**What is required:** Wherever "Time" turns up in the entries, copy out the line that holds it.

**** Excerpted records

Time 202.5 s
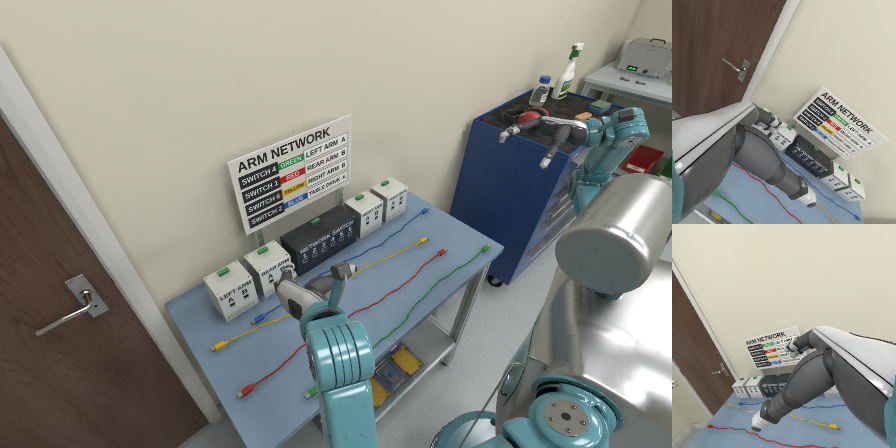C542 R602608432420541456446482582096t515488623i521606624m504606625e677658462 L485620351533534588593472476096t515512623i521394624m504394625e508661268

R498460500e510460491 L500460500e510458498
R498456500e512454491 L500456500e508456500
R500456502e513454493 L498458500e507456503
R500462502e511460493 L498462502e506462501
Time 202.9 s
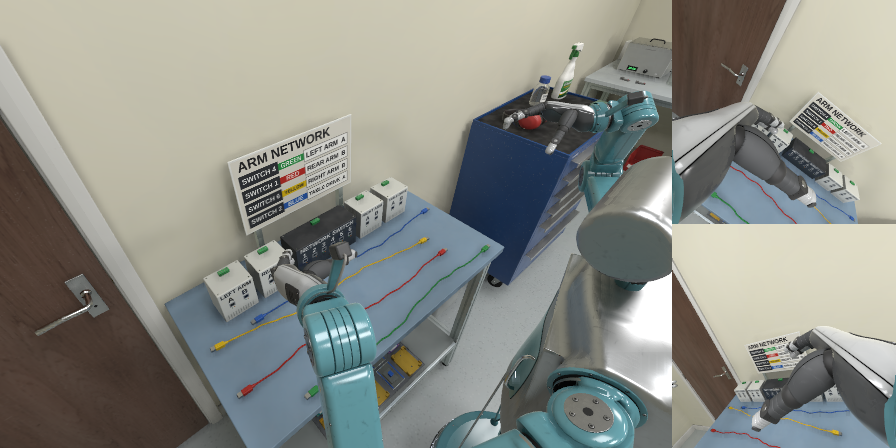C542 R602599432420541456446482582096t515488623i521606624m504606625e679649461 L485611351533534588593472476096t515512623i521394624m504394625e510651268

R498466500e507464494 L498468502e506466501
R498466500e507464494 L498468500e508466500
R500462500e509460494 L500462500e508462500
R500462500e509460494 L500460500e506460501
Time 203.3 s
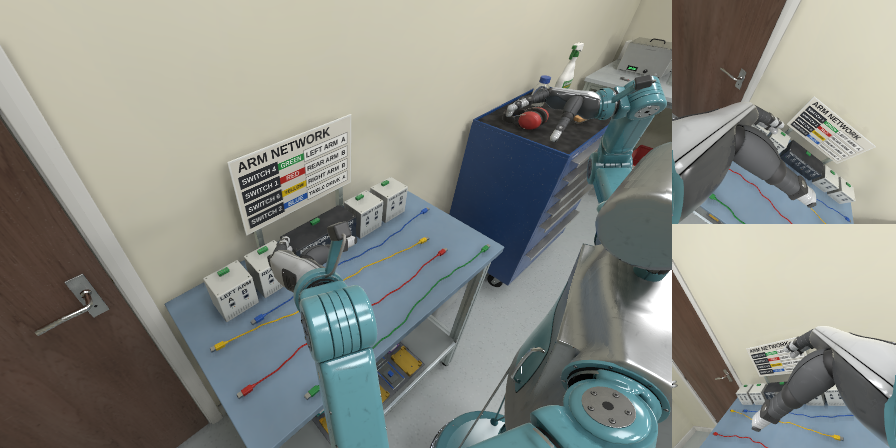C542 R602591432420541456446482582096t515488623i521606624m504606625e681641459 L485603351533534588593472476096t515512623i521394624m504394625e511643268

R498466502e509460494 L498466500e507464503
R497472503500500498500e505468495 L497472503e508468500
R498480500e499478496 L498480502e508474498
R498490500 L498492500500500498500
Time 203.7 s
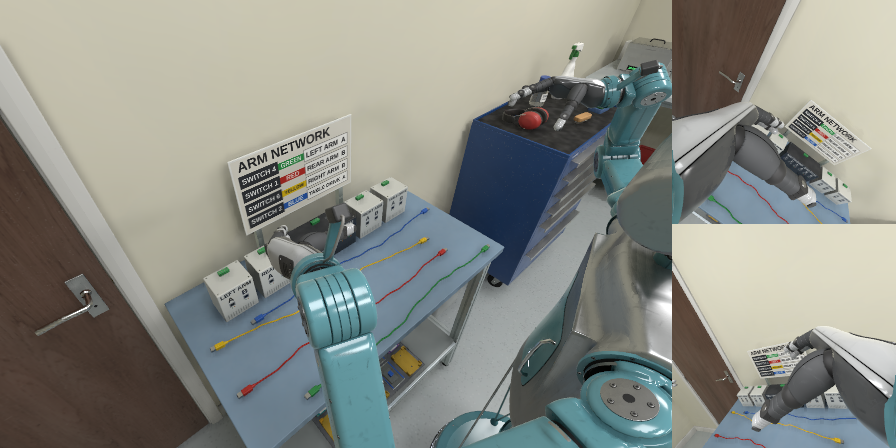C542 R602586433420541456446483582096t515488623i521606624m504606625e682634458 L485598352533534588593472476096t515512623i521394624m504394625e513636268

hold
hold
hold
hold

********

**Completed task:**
Time 202.5 s
Time 202.9 s
Time 203.3 s
Time 203.7 s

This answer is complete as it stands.